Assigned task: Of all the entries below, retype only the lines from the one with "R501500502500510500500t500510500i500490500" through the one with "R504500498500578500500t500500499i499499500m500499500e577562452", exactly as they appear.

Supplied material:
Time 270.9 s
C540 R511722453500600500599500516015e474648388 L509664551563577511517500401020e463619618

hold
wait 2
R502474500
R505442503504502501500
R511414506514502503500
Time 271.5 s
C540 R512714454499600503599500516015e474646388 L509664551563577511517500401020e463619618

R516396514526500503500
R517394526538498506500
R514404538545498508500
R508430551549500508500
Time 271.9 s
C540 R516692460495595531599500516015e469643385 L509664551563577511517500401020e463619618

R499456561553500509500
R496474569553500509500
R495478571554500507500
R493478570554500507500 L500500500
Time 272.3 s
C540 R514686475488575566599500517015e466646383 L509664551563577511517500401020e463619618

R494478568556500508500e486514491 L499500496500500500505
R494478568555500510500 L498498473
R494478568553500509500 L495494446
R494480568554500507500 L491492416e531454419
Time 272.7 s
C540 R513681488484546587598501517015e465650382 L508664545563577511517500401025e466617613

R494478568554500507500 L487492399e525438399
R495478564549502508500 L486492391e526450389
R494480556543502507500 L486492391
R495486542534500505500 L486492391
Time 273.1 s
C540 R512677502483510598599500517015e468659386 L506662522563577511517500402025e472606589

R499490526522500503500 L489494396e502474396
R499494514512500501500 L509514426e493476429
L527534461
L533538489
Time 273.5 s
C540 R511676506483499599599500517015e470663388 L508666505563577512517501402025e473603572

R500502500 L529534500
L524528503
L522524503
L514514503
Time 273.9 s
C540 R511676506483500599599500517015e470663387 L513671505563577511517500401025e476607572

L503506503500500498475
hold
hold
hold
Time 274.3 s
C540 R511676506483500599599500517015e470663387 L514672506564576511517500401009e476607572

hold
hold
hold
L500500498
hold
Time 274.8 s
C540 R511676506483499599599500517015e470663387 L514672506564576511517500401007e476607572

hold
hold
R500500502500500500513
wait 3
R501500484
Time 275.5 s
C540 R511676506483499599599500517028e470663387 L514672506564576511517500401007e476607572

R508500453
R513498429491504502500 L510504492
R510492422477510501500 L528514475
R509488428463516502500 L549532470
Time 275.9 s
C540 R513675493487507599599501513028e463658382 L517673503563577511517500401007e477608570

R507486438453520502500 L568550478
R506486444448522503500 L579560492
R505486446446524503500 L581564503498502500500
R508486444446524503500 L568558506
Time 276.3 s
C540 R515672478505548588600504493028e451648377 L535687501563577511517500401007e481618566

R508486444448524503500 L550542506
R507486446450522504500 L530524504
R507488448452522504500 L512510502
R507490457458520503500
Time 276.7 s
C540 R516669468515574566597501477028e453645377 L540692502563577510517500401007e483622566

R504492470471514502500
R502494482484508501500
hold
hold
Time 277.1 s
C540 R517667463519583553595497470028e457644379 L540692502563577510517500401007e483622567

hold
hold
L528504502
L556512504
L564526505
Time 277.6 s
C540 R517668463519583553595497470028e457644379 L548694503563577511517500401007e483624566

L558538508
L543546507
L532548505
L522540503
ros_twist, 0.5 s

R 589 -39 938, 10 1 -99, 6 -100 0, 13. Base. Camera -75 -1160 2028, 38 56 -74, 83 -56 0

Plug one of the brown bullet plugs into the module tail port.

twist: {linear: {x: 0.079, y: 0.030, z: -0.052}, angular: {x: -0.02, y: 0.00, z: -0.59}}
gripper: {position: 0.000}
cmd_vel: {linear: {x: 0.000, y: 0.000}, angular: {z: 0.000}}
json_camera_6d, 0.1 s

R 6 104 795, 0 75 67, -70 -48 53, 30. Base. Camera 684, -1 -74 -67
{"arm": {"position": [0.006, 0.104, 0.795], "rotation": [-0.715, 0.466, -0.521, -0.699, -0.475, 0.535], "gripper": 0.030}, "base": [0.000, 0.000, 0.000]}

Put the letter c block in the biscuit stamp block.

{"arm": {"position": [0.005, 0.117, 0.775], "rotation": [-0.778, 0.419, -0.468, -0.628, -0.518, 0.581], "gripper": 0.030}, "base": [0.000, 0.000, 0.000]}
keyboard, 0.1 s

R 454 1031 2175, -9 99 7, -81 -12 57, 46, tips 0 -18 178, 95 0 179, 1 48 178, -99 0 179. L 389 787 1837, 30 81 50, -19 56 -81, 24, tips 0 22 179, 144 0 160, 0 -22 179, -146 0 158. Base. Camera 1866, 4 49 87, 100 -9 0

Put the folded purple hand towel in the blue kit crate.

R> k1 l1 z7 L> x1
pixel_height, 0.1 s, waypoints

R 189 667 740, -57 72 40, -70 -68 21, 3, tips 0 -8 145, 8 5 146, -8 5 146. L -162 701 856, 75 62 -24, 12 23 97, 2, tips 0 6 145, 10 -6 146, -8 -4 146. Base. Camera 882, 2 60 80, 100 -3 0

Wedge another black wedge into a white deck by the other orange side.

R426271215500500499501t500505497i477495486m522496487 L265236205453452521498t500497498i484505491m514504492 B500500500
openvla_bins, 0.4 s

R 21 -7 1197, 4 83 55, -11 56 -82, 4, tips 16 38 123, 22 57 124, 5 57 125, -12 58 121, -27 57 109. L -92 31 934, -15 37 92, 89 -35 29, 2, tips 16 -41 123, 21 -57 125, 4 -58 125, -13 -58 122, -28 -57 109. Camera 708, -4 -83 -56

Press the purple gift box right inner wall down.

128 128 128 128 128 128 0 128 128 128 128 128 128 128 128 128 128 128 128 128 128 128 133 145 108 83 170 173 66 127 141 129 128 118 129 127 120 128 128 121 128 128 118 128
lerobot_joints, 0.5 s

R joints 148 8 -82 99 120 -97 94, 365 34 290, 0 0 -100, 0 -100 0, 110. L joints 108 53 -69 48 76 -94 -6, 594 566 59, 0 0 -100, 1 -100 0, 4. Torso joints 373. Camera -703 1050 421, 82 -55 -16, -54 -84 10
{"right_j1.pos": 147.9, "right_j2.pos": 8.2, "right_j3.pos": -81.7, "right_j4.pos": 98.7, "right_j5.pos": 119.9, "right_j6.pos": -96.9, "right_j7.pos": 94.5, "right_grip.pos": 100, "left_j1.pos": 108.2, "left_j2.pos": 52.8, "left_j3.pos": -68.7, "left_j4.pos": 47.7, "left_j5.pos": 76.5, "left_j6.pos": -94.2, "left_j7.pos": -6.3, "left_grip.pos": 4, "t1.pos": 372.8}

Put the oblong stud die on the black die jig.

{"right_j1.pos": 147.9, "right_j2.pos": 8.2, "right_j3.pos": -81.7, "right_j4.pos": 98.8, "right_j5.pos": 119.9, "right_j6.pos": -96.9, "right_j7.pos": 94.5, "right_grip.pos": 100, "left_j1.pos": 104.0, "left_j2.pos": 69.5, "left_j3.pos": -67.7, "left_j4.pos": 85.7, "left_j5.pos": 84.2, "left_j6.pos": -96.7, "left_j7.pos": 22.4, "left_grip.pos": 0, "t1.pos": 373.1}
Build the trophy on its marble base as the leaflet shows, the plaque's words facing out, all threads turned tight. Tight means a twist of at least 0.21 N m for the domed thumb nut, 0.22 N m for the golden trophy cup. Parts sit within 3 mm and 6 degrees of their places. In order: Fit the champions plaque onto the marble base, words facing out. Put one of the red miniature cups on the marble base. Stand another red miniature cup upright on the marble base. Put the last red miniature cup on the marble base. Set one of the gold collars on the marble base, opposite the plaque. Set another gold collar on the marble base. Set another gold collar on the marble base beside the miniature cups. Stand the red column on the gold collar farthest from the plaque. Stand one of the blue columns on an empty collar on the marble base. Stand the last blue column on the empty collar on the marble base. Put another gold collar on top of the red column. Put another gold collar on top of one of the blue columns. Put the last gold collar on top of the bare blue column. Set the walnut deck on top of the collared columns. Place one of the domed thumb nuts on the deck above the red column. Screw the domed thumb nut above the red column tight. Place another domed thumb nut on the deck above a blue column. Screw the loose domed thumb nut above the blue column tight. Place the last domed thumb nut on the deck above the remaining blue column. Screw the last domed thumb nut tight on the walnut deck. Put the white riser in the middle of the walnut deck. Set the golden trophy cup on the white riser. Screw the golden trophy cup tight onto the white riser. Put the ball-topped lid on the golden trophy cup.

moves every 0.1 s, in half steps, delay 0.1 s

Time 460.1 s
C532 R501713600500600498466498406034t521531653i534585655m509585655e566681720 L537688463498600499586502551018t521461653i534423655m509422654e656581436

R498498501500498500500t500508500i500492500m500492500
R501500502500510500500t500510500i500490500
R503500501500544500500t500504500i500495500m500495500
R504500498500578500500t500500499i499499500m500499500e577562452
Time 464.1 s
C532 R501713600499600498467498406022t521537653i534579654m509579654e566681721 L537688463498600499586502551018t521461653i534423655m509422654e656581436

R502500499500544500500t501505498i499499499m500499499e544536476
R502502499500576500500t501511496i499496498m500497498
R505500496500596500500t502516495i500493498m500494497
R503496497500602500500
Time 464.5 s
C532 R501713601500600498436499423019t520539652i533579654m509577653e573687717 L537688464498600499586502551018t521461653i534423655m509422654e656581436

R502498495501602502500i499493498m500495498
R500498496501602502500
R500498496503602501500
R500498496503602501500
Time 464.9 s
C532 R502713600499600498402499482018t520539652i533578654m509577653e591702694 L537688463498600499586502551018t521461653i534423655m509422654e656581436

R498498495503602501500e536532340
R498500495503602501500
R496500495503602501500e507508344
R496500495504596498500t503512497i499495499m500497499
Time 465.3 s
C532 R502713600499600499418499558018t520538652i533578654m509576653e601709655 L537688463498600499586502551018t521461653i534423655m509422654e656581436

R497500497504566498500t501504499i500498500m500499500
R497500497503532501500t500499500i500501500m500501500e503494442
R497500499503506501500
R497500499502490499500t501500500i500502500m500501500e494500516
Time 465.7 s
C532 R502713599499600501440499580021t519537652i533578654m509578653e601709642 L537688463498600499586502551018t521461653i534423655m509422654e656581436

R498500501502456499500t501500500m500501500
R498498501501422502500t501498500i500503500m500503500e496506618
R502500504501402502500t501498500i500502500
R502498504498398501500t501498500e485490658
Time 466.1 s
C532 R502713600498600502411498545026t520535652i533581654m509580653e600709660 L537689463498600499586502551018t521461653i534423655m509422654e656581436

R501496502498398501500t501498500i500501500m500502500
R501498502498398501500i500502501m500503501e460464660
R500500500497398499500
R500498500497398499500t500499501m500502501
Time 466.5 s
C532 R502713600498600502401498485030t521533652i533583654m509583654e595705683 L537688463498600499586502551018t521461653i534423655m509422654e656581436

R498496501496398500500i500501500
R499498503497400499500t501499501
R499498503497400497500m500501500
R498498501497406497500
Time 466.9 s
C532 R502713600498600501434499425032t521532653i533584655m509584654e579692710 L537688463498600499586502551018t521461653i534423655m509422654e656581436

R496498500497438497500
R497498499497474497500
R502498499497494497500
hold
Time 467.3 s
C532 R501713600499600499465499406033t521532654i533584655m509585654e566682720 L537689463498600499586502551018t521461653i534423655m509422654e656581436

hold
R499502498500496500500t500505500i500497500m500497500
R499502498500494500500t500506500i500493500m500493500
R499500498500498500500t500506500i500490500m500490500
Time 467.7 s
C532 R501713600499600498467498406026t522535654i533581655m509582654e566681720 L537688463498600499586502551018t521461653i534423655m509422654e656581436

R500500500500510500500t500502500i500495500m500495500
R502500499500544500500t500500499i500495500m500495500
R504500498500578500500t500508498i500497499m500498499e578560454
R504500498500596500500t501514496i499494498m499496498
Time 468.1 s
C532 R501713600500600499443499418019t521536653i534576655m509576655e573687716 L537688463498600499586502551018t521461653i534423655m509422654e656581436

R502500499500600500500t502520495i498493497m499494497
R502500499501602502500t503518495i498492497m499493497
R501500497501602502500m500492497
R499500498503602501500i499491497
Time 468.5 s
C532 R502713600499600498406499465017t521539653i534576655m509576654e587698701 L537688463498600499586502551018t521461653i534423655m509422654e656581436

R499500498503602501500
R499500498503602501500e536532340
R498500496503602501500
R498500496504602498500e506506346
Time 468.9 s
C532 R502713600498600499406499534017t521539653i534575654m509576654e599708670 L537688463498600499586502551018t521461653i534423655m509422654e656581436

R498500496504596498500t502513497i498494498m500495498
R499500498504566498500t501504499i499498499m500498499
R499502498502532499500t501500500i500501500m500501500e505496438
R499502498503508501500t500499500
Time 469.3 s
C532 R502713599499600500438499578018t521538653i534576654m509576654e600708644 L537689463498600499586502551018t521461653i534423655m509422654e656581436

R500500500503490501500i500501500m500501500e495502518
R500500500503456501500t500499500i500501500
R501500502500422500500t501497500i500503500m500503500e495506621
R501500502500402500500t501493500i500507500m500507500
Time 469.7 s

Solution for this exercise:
R501500502500510500500t500510500i500490500
R503500501500544500500t500504500i500495500m500495500
R504500498500578500500t500500499i499499500m500499500e577562452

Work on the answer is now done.